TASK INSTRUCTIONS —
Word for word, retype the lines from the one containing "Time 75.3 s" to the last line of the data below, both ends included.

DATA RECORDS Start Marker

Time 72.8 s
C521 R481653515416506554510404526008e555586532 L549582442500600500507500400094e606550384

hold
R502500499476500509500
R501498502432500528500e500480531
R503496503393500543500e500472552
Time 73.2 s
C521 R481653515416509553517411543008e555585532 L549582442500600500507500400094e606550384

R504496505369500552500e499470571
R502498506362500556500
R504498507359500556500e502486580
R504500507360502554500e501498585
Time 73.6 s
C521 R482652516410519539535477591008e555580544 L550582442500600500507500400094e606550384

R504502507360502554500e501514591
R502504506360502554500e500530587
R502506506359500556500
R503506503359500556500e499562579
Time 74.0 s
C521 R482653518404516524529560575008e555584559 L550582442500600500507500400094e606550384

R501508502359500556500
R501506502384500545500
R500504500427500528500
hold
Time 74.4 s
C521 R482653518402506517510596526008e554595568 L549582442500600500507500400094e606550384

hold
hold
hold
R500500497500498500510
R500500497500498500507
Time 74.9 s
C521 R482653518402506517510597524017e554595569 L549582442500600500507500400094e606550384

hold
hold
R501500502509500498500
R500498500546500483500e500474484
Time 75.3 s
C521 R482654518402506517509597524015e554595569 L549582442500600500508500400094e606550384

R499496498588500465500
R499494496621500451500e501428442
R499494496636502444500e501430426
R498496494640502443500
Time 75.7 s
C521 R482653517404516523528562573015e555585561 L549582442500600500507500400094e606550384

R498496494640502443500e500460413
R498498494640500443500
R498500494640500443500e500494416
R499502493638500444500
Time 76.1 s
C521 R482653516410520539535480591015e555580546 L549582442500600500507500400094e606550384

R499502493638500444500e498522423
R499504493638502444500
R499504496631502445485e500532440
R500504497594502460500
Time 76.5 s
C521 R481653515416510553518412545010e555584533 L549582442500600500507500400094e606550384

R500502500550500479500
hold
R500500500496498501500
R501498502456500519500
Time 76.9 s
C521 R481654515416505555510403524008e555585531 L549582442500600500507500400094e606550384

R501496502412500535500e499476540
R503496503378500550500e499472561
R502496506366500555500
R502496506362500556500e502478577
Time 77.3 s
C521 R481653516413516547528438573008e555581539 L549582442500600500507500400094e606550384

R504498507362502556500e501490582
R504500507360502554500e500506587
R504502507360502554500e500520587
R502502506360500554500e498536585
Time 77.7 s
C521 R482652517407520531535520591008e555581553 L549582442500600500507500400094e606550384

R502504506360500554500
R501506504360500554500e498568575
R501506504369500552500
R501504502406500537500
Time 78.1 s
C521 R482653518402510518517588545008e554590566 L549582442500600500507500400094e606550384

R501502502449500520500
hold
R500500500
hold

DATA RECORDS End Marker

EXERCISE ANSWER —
Time 75.3 s
C521 R482654518402506517509597524015e554595569 L549582442500600500508500400094e606550384

R499496498588500465500
R499494496621500451500e501428442
R499494496636502444500e501430426
R498496494640502443500
Time 75.7 s
C521 R482653517404516523528562573015e555585561 L549582442500600500507500400094e606550384

R498496494640502443500e500460413
R498498494640500443500
R498500494640500443500e500494416
R499502493638500444500
Time 76.1 s
C521 R482653516410520539535480591015e555580546 L549582442500600500507500400094e606550384

R499502493638500444500e498522423
R499504493638502444500
R499504496631502445485e500532440
R500504497594502460500
Time 76.5 s
C521 R481653515416510553518412545010e555584533 L549582442500600500507500400094e606550384

R500502500550500479500
hold
R500500500496498501500
R501498502456500519500
Time 76.9 s
C521 R481654515416505555510403524008e555585531 L549582442500600500507500400094e606550384

R501496502412500535500e499476540
R503496503378500550500e499472561
R502496506366500555500
R502496506362500556500e502478577
Time 77.3 s
C521 R481653516413516547528438573008e555581539 L549582442500600500507500400094e606550384

R504498507362502556500e501490582
R504500507360502554500e500506587
R504502507360502554500e500520587
R502502506360500554500e498536585
Time 77.7 s
C521 R482652517407520531535520591008e555581553 L549582442500600500507500400094e606550384

R502504506360500554500
R501506504360500554500e498568575
R501506504369500552500
R501504502406500537500
Time 78.1 s
C521 R482653518402510518517588545008e554590566 L549582442500600500507500400094e606550384

R501502502449500520500
hold
R500500500
hold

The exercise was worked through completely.